New Mac Trojan Dropper Creates Backdoor, Survives Reboots

There’s a new Mac Trojan dropper that uses a silent installation process and it also has the ability to establish backdoor access to infected machines. Security researchers at Intego found samples of the OSX/Crisis malware on the Virus Total website, but it has not yet been found in the wild.

There’s a new Mac Trojan dropper that uses a silent installation process and it also has the ability to establish backdoor access to infected machines. Security researchers at Intego found samples of the OSX/Crisis malware on the Virus Total website, but it has not yet been found in the wild.

Affecting Snow Leopard and Lion (versions 10.6 and 10.7), OSX/Crisis has a built in mechanism that protects itself from reboots, meaning the trojan will stay on infected Macs until it is actively removed, Intego’s Lysa Meyers writes.

Crisis will impact machines differently depending on user rights. For individuals with administrative permissions, it is dropping a rootkit to conceal itself as well as a number of files and folders to carry out its various functions. OSX/Crisis creates 17 files for users with admin-permissions and 14 for those without. The files are random for the most part, however, Meyers writes that ‘/Library/ScriptingAdditions/appleHID/’ is a folder found in all infected machines with admin-permissions and ‘/System/Library/Frameworks/Foundation.framework/XPCServices/’ is being found in all infected machines without admin permissions.

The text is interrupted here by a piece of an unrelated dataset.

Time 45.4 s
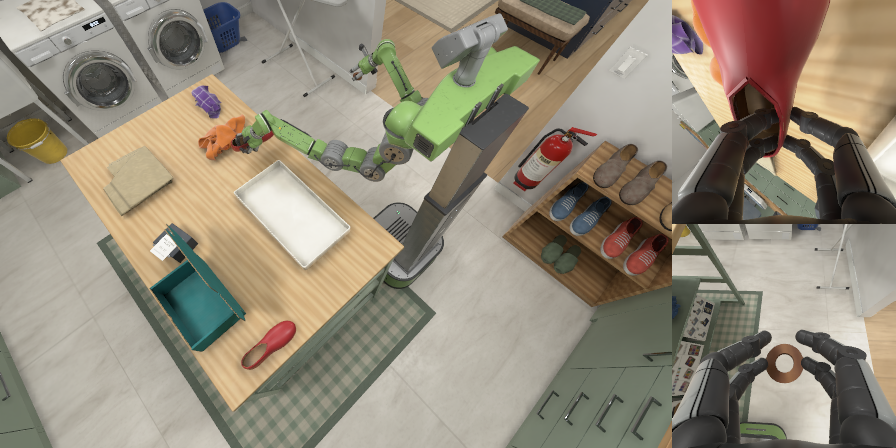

The backdoor-component is phoning home to IP address 176.58.100.37 every five minutes and awaiting instructions. Intego claims that the file is constructed in a way to make it difficult for analysis by reverse engineering tools. This is a relatively old trick for Windows malware but Intego says they haven’t seen these sorts of anti-analysis techniques widely used on Mac malware yet.

OSX/Crisis shouldn’t be nearly as troubling to Mac users as the new versions of the Macdefender malware that popped up last year or the 500,000-strong flashback botnet that hit headlines in April. Despite that, OSX/Crisis’s appearance illustrates a continued upward trend in the prevelance of Mac-based malware, and, perhaps more concerning, an increase in the adoption of infection techniques that malware-writers have employed for years in their attacks on Windows machines.